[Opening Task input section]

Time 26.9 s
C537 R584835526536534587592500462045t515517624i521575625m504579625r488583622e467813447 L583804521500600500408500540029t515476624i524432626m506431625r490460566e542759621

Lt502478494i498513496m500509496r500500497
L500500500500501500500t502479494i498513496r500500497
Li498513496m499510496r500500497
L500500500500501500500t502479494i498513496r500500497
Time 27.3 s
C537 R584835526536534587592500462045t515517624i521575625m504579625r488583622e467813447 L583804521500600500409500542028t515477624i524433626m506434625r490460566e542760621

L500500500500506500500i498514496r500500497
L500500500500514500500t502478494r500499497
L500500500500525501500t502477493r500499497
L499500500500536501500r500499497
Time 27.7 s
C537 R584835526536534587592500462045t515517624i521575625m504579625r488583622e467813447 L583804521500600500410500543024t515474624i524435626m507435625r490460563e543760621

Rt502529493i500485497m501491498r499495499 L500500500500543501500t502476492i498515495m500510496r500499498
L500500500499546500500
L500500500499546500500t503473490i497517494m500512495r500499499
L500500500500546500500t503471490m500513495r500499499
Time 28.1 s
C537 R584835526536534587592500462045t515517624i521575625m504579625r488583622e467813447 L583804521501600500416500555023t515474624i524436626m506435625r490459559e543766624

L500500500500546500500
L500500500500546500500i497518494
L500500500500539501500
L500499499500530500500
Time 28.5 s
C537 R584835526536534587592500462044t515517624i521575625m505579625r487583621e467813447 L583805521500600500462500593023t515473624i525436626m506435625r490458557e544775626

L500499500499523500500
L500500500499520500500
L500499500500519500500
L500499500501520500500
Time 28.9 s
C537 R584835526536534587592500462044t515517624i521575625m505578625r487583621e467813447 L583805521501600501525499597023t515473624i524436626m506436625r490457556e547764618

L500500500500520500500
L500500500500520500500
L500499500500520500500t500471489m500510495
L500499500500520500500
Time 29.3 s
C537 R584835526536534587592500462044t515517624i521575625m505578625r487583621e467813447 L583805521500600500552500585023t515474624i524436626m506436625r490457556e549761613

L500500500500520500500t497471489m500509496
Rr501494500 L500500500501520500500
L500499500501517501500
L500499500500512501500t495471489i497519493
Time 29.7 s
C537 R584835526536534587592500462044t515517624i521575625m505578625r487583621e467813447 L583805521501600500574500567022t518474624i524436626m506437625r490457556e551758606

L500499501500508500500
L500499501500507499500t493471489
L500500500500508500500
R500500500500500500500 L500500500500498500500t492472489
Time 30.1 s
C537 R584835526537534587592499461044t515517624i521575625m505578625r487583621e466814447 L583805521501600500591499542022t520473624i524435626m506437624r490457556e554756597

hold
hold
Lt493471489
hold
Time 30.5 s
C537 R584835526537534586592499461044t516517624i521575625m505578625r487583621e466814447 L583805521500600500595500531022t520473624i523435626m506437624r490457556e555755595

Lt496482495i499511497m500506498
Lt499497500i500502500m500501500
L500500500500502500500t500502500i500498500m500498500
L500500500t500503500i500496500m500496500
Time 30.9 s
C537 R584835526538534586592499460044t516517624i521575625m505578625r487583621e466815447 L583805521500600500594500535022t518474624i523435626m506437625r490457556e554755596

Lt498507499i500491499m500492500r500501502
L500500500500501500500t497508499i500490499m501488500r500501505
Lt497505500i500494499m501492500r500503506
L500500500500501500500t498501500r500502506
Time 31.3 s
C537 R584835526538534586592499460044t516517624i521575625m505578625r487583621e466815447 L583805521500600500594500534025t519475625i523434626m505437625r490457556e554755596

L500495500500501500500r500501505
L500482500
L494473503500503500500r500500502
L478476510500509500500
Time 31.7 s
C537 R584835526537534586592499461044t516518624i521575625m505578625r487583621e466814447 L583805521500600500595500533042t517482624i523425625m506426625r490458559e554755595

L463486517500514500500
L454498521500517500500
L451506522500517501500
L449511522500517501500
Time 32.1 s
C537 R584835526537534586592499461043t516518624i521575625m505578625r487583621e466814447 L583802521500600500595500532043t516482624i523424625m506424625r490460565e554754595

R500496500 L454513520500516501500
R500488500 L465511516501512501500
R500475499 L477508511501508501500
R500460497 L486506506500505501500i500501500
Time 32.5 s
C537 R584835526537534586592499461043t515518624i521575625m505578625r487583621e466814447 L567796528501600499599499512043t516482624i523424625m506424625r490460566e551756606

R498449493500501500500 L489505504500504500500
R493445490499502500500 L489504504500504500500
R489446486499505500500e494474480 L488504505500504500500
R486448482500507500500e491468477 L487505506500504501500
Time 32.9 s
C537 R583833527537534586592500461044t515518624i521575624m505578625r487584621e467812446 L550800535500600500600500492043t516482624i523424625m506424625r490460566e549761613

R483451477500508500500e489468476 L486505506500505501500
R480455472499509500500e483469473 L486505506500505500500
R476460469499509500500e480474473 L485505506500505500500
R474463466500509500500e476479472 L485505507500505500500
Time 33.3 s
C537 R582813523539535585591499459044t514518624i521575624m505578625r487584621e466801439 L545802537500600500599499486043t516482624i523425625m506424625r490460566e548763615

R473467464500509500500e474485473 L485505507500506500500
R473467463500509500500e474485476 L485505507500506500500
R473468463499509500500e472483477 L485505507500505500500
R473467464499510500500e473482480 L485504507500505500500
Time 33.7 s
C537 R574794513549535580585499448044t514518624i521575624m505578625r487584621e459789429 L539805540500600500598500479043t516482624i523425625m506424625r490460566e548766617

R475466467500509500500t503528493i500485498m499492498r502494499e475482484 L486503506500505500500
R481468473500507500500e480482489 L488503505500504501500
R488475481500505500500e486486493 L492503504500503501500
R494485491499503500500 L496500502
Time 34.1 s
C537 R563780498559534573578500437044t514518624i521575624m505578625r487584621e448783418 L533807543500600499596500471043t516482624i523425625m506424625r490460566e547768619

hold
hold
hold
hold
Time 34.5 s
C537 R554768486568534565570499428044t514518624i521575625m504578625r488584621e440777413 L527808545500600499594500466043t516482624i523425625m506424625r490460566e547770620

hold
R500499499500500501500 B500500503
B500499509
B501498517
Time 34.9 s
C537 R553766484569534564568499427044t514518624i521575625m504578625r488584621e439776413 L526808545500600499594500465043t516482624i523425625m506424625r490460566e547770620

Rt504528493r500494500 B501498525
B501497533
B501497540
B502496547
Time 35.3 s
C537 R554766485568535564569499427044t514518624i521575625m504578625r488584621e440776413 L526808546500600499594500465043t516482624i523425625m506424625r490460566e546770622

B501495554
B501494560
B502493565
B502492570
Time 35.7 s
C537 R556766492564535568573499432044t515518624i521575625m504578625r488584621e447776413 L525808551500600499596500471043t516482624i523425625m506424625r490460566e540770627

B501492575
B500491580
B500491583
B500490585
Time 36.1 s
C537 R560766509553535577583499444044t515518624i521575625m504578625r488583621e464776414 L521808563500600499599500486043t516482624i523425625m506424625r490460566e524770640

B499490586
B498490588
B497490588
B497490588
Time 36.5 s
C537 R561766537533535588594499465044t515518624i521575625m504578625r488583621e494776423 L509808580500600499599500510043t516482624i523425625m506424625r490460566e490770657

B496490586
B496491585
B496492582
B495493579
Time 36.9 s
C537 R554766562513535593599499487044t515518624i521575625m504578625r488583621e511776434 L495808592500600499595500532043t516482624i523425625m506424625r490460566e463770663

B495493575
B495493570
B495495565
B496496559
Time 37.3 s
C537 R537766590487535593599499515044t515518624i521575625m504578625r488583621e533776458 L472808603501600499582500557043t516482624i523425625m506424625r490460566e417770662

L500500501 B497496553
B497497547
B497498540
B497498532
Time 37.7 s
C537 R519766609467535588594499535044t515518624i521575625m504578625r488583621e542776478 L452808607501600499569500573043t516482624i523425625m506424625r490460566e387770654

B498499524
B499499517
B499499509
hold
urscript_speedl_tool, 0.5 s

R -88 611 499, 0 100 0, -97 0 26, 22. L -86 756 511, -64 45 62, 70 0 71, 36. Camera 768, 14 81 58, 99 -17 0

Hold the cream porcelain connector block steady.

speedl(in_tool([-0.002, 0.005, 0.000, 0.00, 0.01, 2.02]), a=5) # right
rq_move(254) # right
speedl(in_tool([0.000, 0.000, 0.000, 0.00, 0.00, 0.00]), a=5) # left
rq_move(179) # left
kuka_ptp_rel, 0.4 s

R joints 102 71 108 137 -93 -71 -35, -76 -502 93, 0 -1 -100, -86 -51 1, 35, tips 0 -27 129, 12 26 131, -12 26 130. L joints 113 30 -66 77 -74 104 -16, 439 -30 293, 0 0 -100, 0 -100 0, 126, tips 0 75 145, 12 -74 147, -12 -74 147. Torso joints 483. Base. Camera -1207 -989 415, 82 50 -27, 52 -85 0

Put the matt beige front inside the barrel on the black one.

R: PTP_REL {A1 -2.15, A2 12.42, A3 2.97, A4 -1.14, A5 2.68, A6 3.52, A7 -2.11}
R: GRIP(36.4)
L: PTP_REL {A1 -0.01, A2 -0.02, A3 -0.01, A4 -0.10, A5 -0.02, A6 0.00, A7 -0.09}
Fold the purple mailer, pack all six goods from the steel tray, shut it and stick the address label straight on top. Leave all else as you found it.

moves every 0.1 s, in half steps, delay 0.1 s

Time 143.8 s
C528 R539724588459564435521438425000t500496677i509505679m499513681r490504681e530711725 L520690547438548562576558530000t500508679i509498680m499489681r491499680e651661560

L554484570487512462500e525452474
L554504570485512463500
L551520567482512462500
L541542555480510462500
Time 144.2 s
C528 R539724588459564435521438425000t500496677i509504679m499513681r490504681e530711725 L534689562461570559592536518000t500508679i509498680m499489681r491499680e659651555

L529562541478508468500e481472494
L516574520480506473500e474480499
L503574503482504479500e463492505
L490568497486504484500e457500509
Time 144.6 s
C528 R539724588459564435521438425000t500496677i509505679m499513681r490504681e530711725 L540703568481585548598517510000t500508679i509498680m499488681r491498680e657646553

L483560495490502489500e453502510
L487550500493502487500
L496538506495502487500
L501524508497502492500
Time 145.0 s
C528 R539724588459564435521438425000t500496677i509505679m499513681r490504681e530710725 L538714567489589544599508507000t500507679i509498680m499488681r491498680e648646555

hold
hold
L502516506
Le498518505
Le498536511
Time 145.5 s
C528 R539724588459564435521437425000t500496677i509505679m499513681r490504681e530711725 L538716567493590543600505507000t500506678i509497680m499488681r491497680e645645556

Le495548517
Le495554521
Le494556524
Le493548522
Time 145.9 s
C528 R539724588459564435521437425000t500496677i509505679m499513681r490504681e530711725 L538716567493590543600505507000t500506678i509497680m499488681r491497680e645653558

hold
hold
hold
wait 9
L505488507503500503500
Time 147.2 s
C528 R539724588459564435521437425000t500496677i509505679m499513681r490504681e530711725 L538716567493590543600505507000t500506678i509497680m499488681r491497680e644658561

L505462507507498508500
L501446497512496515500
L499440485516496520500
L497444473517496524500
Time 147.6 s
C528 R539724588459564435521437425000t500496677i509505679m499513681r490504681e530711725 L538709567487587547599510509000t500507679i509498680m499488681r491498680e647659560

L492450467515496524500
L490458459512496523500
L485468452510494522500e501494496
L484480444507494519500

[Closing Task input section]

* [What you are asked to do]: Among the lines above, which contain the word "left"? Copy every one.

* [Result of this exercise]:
speedl(in_tool([0.000, 0.000, 0.000, 0.00, 0.00, 0.00]), a=5) # left
rq_move(179) # left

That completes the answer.